I have seen cases of maps that worked as bilinear forms and simultaneously as linear maps, e.g. the metric tensor of rank (0,2); consider the expression $g_{\mu\nu}dx^\mu dx^\nu$:
- As a bilinear form, it takes two vectors as inputs and it outputs 1 field element (e.g. if the inputs are the local position vectors, it outputs the value of the line element);
- As a linear map, it takes only the first vector as an input, and it outputs its dual: $g_{\mu\nu}dx^\mu dx^\nu = dx_\nu dx^\nu$. In this way, the metric tensor working as a linear map is acting as the "dual converter".
Note that I am not interested in the reason why the results come out the same in both cases (it's trivial to understand). I am interested in the mechanism and conditions that allow a map to have such double-face.
I would like to know: is it always the case that a bilinear form (2 inputs, 1 output) can be interpreted also as a linear map (1 input, 1 output)? If not, what requirements are there for a bilinear form (2 inputs, 1 output), to work also as a linear map (1 input, 1 output)?
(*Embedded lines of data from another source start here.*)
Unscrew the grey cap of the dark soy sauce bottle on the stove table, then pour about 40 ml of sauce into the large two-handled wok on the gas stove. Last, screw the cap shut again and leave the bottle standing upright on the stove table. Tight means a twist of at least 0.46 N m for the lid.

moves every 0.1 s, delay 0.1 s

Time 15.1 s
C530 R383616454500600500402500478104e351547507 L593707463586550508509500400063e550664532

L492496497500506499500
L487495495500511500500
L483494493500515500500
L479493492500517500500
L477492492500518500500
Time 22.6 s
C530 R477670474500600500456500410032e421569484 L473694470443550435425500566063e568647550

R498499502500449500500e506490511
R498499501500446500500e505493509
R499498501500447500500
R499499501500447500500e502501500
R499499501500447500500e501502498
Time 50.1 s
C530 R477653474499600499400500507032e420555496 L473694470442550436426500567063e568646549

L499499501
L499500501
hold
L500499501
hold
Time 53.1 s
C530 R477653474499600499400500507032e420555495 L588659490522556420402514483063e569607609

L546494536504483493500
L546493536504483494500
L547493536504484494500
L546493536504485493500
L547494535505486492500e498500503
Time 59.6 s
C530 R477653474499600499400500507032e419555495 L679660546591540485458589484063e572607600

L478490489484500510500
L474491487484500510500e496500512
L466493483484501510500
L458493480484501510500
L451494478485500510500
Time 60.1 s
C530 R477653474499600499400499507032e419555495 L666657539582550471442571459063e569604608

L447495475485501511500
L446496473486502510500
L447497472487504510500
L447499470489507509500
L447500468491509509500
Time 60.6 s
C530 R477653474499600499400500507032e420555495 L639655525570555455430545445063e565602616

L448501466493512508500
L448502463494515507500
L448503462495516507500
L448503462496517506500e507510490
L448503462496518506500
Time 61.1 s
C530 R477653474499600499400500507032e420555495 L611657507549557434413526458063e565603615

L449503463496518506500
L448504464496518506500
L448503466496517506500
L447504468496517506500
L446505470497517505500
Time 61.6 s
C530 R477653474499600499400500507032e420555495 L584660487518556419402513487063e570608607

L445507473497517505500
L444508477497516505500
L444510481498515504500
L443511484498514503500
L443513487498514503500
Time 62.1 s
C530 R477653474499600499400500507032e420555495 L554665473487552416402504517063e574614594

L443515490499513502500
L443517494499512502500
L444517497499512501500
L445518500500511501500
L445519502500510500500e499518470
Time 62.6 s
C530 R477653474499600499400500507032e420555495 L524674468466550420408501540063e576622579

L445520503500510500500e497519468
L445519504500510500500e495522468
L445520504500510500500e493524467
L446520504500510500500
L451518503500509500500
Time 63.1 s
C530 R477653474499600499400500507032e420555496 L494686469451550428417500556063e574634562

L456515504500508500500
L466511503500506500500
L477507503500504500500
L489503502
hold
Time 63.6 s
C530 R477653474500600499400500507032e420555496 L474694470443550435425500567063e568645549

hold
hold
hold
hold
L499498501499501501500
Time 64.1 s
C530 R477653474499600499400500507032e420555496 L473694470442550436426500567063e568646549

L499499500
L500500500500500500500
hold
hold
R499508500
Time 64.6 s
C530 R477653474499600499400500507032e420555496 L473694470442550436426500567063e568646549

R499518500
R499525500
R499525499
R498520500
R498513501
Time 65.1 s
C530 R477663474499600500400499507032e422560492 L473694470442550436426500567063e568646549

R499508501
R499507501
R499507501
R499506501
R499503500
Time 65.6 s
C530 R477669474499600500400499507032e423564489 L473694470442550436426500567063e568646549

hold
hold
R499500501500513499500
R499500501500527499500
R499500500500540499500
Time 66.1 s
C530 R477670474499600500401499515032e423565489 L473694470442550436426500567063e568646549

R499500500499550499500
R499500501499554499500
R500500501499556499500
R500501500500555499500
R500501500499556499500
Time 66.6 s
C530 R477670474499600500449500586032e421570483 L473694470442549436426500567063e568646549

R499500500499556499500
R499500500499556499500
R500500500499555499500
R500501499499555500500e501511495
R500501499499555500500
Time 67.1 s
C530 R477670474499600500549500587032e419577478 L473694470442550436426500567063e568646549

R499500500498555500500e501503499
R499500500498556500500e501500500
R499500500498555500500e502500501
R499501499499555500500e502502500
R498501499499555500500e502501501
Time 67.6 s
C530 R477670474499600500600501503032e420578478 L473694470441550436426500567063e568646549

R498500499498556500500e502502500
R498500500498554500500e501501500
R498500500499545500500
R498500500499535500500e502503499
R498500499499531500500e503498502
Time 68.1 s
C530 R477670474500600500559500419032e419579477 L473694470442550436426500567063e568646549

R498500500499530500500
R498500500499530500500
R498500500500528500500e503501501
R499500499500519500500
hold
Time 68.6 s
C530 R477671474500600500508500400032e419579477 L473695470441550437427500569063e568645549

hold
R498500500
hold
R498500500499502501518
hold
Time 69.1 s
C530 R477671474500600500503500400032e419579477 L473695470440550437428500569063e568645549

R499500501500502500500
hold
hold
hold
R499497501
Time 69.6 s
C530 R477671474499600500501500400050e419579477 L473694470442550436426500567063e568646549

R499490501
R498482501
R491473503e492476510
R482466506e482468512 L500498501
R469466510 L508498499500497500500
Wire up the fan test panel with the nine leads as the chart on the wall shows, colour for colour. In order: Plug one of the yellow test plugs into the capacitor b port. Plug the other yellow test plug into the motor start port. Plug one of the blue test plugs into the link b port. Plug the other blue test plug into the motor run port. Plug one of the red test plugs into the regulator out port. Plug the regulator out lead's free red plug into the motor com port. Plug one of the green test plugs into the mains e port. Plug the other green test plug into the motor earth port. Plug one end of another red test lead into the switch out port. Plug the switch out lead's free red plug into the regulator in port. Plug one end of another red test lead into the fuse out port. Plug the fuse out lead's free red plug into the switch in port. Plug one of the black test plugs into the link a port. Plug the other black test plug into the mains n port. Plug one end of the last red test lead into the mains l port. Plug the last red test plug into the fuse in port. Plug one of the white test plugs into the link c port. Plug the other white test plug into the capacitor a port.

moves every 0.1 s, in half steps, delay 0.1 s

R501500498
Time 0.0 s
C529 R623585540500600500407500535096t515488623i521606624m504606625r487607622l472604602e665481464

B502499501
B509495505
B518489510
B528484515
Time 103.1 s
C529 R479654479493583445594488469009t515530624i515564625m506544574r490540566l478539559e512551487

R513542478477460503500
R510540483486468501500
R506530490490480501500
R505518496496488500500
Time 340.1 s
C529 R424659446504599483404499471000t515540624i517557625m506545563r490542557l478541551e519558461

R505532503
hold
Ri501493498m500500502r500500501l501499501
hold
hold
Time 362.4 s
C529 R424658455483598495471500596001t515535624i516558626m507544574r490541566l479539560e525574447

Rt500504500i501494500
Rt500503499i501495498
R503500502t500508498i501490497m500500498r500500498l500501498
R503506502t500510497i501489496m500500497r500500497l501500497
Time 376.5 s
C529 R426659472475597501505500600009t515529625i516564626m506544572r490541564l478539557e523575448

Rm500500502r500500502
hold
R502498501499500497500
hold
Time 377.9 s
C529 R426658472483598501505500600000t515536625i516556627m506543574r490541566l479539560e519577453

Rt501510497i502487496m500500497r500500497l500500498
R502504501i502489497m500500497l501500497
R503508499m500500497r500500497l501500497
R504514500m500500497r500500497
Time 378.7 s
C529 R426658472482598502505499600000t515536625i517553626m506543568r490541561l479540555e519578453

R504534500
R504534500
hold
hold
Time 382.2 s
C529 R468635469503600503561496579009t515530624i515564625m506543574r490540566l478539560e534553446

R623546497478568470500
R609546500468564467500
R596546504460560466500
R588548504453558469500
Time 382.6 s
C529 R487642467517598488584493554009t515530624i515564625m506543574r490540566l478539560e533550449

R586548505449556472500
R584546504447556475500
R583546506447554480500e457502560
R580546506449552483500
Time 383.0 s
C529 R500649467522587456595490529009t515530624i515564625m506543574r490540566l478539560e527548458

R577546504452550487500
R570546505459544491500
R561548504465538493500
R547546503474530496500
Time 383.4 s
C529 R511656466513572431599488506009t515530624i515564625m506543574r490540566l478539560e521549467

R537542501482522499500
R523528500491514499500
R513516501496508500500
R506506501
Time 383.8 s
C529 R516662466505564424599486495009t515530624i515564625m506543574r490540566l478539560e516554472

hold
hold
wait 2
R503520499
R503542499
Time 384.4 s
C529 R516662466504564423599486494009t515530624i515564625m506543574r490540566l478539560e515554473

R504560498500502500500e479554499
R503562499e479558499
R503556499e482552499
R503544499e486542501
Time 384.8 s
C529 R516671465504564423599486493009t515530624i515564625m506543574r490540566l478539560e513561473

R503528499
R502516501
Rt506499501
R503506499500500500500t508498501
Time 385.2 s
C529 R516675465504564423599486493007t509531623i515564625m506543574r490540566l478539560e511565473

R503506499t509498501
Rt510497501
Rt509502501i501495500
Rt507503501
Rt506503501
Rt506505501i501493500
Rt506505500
A bilinear map $B\colon U\times V \to W$ gives for every $u\in U$ a linear map $B(u,-)\colon V \to W$. This assignment can be seen as a map $U\to L(V;W)$, $u\mapsto B(u,-)$, which is easily verified to be linear. Similarly, it also gives a linear map $V\to L(U;W)$, $v\mapsto B(-,v)$. So except for linearity there are no additional conditions.
Note that $L(V;K) = V^*$ per definition, so for bilinear forms we indeed get maps to the duals $V^*$ and $U^*$.